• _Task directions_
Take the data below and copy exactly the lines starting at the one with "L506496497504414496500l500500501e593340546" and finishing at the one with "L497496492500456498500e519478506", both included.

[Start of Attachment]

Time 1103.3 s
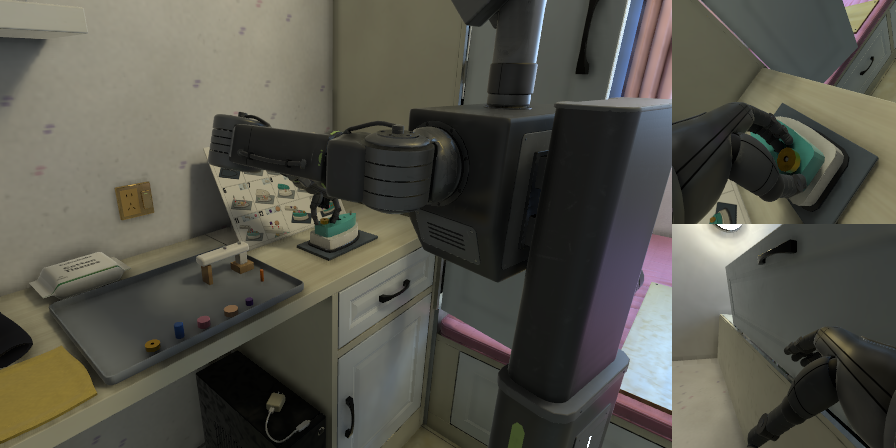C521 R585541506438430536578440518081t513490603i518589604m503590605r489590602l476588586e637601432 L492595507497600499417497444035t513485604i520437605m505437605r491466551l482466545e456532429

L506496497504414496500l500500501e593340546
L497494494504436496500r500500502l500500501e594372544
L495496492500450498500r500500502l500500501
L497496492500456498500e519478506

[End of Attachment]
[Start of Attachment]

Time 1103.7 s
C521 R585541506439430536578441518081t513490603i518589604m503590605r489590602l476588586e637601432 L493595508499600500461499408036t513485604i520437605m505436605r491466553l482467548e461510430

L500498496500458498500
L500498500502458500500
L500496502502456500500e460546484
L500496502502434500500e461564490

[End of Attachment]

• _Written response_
L506496497504414496500l500500501e593340546
L497494494504436496500r500500502l500500501e594372544
L495496492500450498500r500500502l500500501
L497496492500456498500e519478506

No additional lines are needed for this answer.